The /proc/devices tune is still in TODO list, as I have
problems with getting majors _in_a_simple_manner_ from a
map, that contains a mix of major/minor pairs in
arbitrary order.
The second version is here:
http://openvz.org/pipermail/devel/2008-January/010160.html
Changes from v1:
* Added the block devices support :) It turned out to
be a bit simpler than the char one (or I missed
something significant);
* Now we can enable/disable not just individual devices,
but the whole major with all its minors (see the TODO
list beyond as well);
* Added the ability to restrict the read/write permissions
to devices, not just visible/invisible state.
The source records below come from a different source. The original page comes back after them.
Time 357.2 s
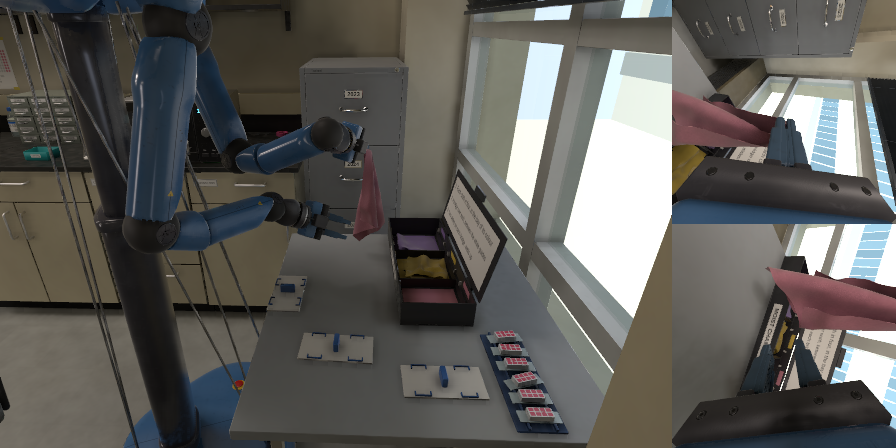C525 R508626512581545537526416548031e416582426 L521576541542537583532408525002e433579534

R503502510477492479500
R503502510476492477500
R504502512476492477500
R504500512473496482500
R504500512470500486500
The first version was here:
http://openvz.org/pipermail/devel/2007-September/007647.html
I still don't pay much attention to split this set well, so
this will most likely won't work with git-bisect, but I think
this is OK for now. I will sure split it better when I send
it to Andrew.
The set is prepared against the 2.6.24-rc8-mm1.
To play with it - run a standard procedure:
# mount -t container none /cont/devs -o devices
# mkdir /cont/devs/0
# echo -n $$ > /cont/devs/0/tasks
and tune device permissions.
Thanks,
Pavel
^ permalink raw reply [flat|nested] 28+ messages in thread[parent not found: <47AAFFF2.9030804-GEFAQzZX7r8dnm+yROfE0A@public.gmane.org>]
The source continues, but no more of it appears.